Five-year ban for director that allowed liquidated firm to continue to operate

Ashleigh Wight
May 4, 2017

 

A haulier that continued to operate trucks from an unauthorised operating centre after it had gone into liquidation has been stripped of its O-licence.

West Midlands traffic commissioner (TC) Nick Denton found there was an “almost complete lack of positive factors” in the case against Stourbridge-based TMB International (Haulage).

He said the nature of the non-compliance from director and transport manager Tony Brookes had been "serious, sustained and deliberate", as he continued to operate vehicles despite knowing the firm had gone into liquidation in July 2016.
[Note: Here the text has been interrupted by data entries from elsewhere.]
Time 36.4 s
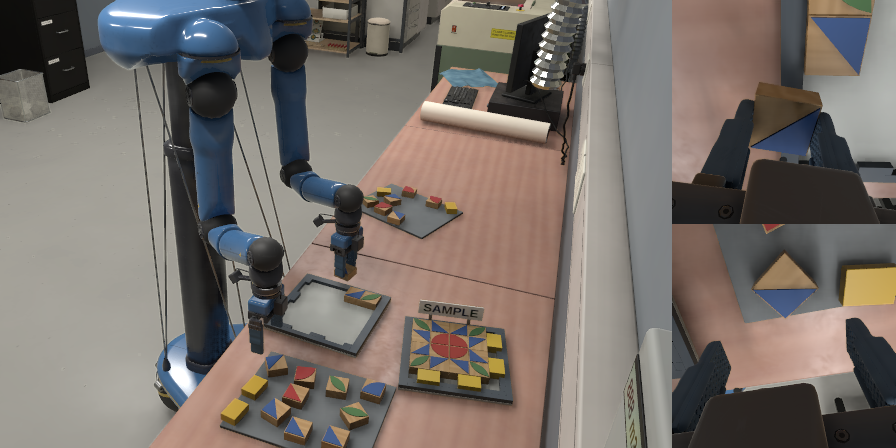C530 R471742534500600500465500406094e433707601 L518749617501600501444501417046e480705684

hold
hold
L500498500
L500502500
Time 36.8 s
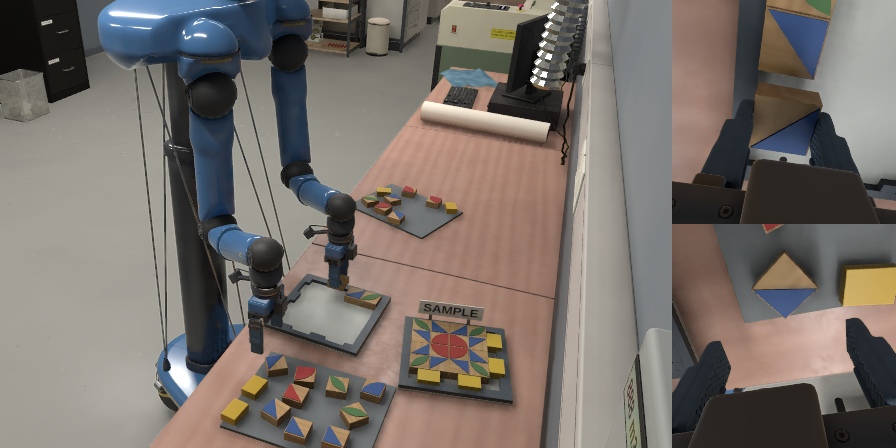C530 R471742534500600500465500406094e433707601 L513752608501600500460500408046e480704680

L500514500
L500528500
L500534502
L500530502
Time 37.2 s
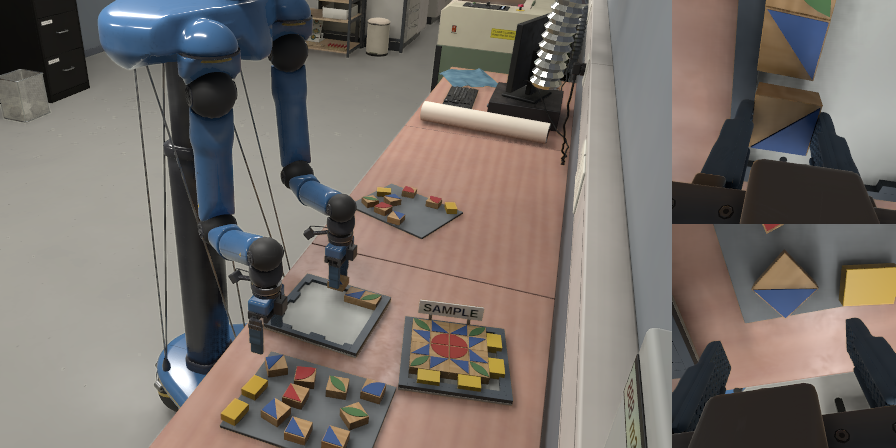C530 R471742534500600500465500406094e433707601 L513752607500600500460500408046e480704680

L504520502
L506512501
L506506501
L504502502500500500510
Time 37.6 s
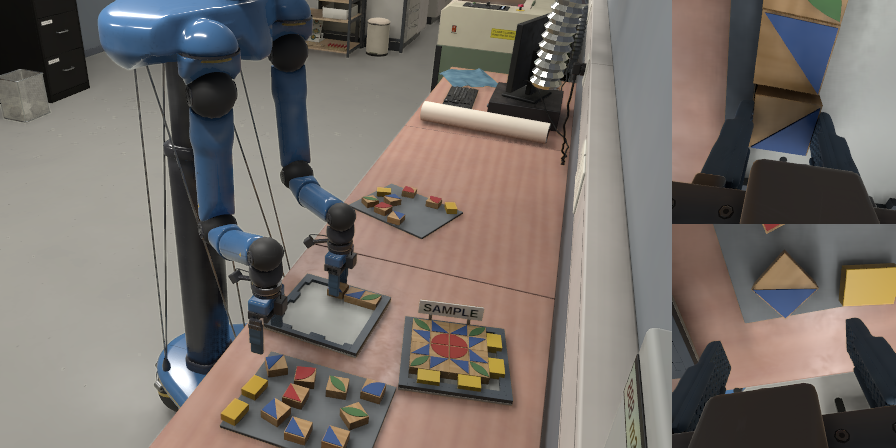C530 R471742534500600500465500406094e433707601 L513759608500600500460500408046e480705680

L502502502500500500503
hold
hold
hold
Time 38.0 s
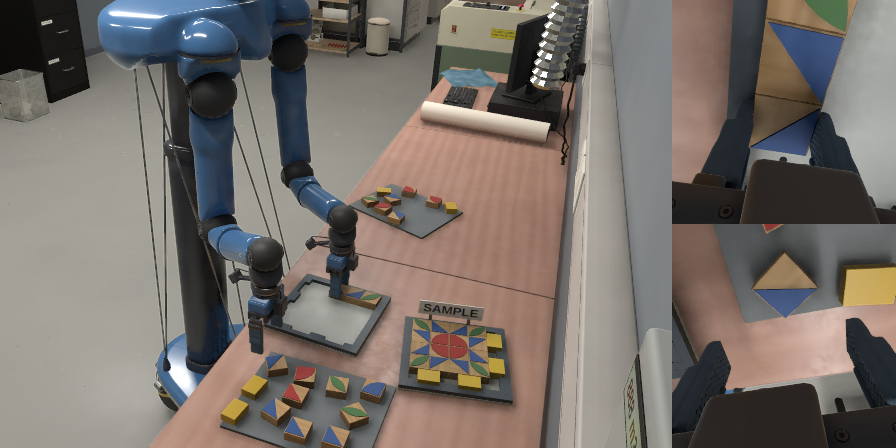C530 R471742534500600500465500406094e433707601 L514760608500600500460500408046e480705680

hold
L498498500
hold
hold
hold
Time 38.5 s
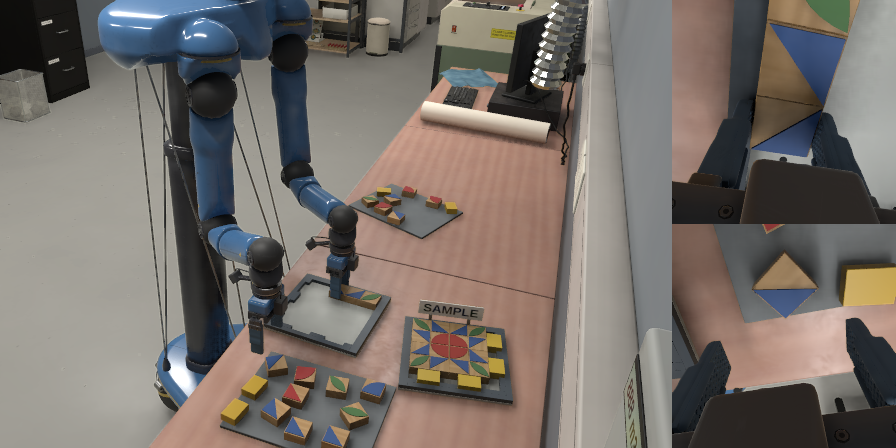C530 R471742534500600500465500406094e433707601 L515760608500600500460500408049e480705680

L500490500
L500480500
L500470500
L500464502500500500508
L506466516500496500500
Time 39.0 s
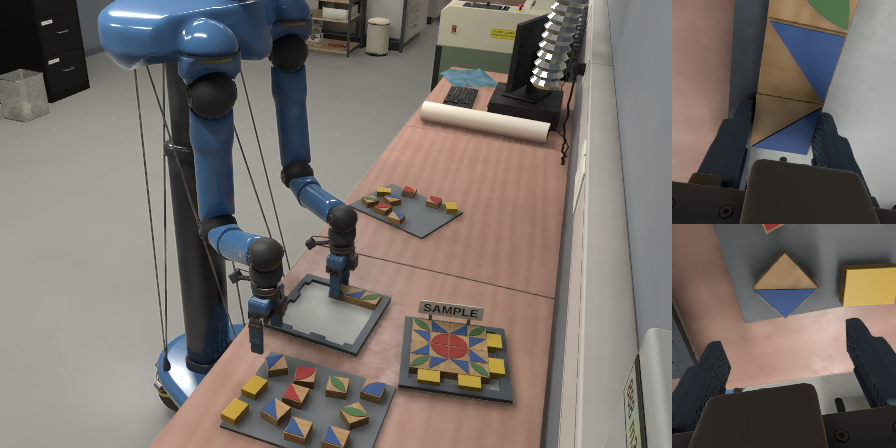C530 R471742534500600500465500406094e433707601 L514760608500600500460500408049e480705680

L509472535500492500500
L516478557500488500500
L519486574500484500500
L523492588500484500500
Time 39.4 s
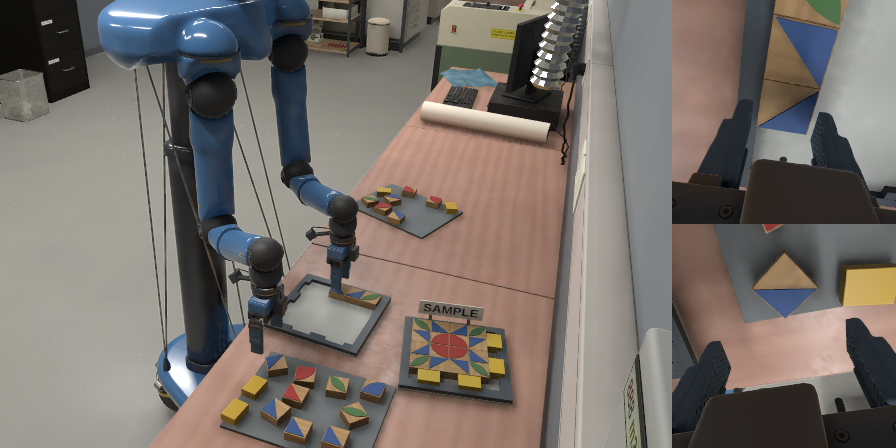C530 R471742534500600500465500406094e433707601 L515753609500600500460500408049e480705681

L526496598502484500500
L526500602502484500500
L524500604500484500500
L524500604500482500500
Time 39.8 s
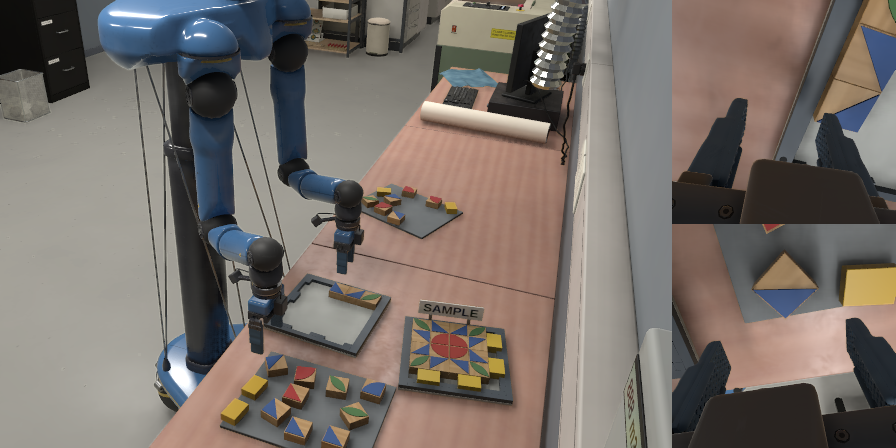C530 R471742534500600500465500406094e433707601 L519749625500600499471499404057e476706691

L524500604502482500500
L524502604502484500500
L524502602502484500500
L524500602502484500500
Brookes was banned from holding an O-licence for five years and disqualified from acting as a transport manager for an indefinite period of time.

The firm came to the TCs attention after a truck was stopped by the DVSA in August, which identified that a driver had been creating false tachograph records to disguise daily rest offences. He had been removing his card towards the end of his shift and continued to drive.

A visit to the operating centre listed on the firm’s O-licence revealed it had not used the site for over a year, and had instead been using one in Cradley Heath, Sandwell.

It emerged the operator had no means of downloading from vehicle tachograph units and did not know how to perform such downloads; did not keep Driver CPC or copies of driving licences; and had failed to notify the TC that it had gone into liquidation.

A DVSA examiner told a public inquiry last month he had seen evidence that Brookes had downloaded driver cards regularly, but he had been unable to find the card used to download vehicle units on the day of the examiner’s visit.

The TC said that Brookes’s admission that he did not know how to use a vehicle unit card strongly implied downloads were not carried out, despite the operator having digital vehicles on its fleet since 2012.

Denton also noted the firm owed more than £151,000 when it went into liquidation last year, including £3,200 to Border Force in the form of a fine for clandestine entrants.

He said revocation was mandatory as the firm “clearly lacks the required financial standing” due to it being in liquidation.

“For the avoidance of doubt, even if the company had not entered liquidation, the serious nature of the other adverse findings and the almost complete lack of positive factors are such as would have caused me not to accord any period of grace in which to re-establish financial standing or nominate a new transport manager,” Denton said.

He requested that the police and DVSA use ANPR and on-road resources to stop trucks operated by the company, as he said he had limited faith that it would comply with the revocation.